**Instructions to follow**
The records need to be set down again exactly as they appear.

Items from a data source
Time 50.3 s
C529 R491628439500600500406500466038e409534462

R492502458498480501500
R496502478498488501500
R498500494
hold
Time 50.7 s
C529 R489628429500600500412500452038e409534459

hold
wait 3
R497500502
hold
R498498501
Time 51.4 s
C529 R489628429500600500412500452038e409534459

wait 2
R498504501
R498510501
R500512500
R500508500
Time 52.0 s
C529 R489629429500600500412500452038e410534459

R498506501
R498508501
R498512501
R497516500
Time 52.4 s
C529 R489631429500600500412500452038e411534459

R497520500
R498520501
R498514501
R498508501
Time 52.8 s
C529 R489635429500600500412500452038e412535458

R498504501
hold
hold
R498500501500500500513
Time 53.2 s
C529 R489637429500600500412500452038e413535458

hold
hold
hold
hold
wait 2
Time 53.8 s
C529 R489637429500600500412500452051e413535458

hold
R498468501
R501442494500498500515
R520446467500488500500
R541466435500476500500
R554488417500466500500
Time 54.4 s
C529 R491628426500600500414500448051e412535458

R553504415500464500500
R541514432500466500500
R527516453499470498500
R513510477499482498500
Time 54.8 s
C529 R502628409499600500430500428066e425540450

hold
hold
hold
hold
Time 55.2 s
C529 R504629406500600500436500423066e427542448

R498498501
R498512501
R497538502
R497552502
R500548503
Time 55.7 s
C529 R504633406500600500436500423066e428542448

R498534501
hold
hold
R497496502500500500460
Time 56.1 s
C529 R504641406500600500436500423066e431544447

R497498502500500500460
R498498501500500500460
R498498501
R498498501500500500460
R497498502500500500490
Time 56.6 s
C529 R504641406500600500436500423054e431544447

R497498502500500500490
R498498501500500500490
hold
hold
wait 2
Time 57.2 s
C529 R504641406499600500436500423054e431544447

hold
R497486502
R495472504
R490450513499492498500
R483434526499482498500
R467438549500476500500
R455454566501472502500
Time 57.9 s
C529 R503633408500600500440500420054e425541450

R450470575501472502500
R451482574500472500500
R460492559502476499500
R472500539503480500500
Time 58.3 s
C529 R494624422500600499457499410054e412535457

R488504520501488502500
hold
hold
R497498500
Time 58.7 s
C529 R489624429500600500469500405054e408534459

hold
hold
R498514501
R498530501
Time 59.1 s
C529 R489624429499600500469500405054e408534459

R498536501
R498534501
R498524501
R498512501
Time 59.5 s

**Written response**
Time 50.3 s
C529 R491628439500600500406500466038e409534462

R492502458498480501500
R496502478498488501500
R498500494
hold
Time 50.7 s
C529 R489628429500600500412500452038e409534459

hold
wait 3
R497500502
hold
R498498501
Time 51.4 s
C529 R489628429500600500412500452038e409534459

wait 2
R498504501
R498510501
R500512500
R500508500
Time 52.0 s
C529 R489629429500600500412500452038e410534459

R498506501
R498508501
R498512501
R497516500
Time 52.4 s
C529 R489631429500600500412500452038e411534459

R497520500
R498520501
R498514501
R498508501
Time 52.8 s
C529 R489635429500600500412500452038e412535458

R498504501
hold
hold
R498500501500500500513
Time 53.2 s
C529 R489637429500600500412500452038e413535458

hold
hold
hold
hold
wait 2
Time 53.8 s
C529 R489637429500600500412500452051e413535458

hold
R498468501
R501442494500498500515
R520446467500488500500
R541466435500476500500
R554488417500466500500
Time 54.4 s
C529 R491628426500600500414500448051e412535458

R553504415500464500500
R541514432500466500500
R527516453499470498500
R513510477499482498500
Time 54.8 s
C529 R502628409499600500430500428066e425540450

hold
hold
hold
hold
Time 55.2 s
C529 R504629406500600500436500423066e427542448

R498498501
R498512501
R497538502
R497552502
R500548503
Time 55.7 s
C529 R504633406500600500436500423066e428542448

R498534501
hold
hold
R497496502500500500460
Time 56.1 s
C529 R504641406500600500436500423066e431544447

R497498502500500500460
R498498501500500500460
R498498501
R498498501500500500460
R497498502500500500490
Time 56.6 s
C529 R504641406500600500436500423054e431544447

R497498502500500500490
R498498501500500500490
hold
hold
wait 2
Time 57.2 s
C529 R504641406499600500436500423054e431544447

hold
R497486502
R495472504
R490450513499492498500
R483434526499482498500
R467438549500476500500
R455454566501472502500
Time 57.9 s
C529 R503633408500600500440500420054e425541450

R450470575501472502500
R451482574500472500500
R460492559502476499500
R472500539503480500500
Time 58.3 s
C529 R494624422500600499457499410054e412535457

R488504520501488502500
hold
hold
R497498500
Time 58.7 s
C529 R489624429500600500469500405054e408534459

hold
hold
R498514501
R498530501
Time 59.1 s
C529 R489624429499600500469500405054e408534459

R498536501
R498534501
R498524501
R498512501
Time 59.5 s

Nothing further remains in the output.